Nel corso degli anni infatti, si é optato quasi in tutte le sedi normative per l’uso di altri concetti per definire il fenomeno criminale ma l’espressione organized crime é stata sempre utilizzata per designare questa realtà, tanto da assumere i caratteri di nomen utilizzabile in una sorta di linguaggio globale, che può essere utilizzato e compreso ovunque.

Quando si parla di categorizzazione fallita andrebbe fatta una precisazione: in modo implicito si é probabilmente rinunciato alla introduzione di una definizione vera e propria di questo concetto ma non si può, allo stesso tempo, negare l’utilità di questa espressione per abbattere le barriere linguistiche e denominare un fenomeno che diventa così comprensibile, nei suoi tratti, in tutti il mondo.

L’uso globale del termine induce a riflettere sulla sua portata, alla luce del fatto che ogni Stato mantiene poi una definizione autonoma e spesso non esattamente corrispondente della realtà criminale associativa.

Anche rapportando il discorso alla Convenzione di Palermo sembra, almeno per certi versi, riduttivo ed arduo sovrapporre la categoria a quella di gruppo criminale organizzato.

A livello comunitario sono emersi vari tentativi di definizione, che indubbiamente fungono da criterio orientatore ma che spesso si scontrano con realtà terminologiche più o meno corrispondenti fortemente radicate in sede nazionale. Preso atto della necessarietà di un’espressione globale, ci si interroga sulla utilità di una definizione ufficiale su scala internazionale, che assuma quindi un valore universale e che risolva il sotteso problema di “legal certainty” che inevitabilmente si pone.

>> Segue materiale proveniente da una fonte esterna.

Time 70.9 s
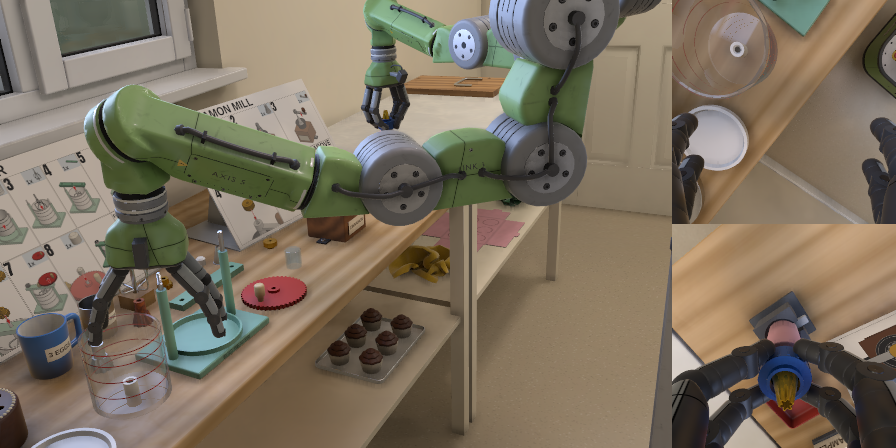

Ogni livello, a partire da quello statale fino ad attivare a quello internazionale, presenta una propria definizione di organized crime, sovente con tratti non del tutto conformi.

Lascia perplessi la scelta della TOC Convention di non assumere una posizione precisa sul punto: poteva essere l’occasione persa per introdurre una definizione mancante?

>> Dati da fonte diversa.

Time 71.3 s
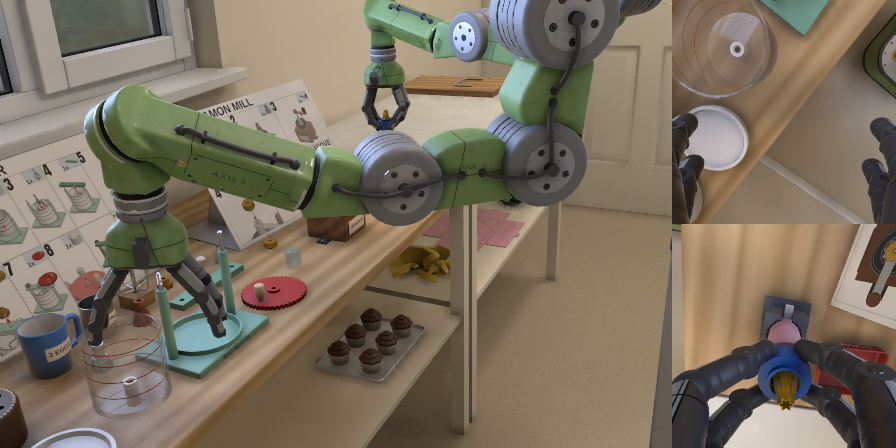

Probabilmente l’ambivalenza concettuale91 che da sempre accompagna l’espressione ne favorisce un uso, con valenza sociale e non solo giuridica, che “abbatte” le barriere linguistiche.

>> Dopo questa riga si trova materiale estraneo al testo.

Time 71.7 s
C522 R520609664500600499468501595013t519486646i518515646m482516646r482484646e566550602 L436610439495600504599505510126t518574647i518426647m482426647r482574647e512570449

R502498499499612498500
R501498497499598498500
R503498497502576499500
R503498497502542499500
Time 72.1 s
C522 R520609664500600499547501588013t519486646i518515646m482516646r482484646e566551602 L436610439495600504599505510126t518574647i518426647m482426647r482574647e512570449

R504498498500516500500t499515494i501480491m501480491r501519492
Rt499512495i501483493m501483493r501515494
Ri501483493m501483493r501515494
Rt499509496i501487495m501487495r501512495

Le “maglie strette” di una definizione potrebbero, infatti, generare il rischio di non identificazione in un’espressione unica da parte di realtà giuridiche con caratteri diversi: si potrebbe forse vedere la scelta delle Nazioni Unite come un’opzione politico-criminale “ponderata” ed attuata proprio al fine di armonizzare le varie legislazioni, senza generare problemi ulteriori inevitabilmente legati ad una determinatezza e tassatività terminologica che non tutti gli Stati sono abituati ad affrontare.

La denunciata lacuna terminologica andrebbe inquadrata non tanto in un esempio di categorizzazione fallita, con inevitabili ripercussioni a livello di legalità e di certezza del diritto, ma come una precisa scelta di assunzione di un carattere sociale più che giuridico, in attesa che maturino i tempi per introdurre una definizione universale di questo concetto, che per il momento ha l’importante merito di sintetizzare in un espressione genericamente accettata una intera e spesso fortemente eterogenea realtà criminale.

91 Denunciata da MITSILEGAS, From national to global, from empirical to legal: the ambivalent

concept of transnational organized crime, in AA. VV., Critical reflections on transnational organized crime, money laundering and corruption, Beare, University of Toronto Press, 2003, 55.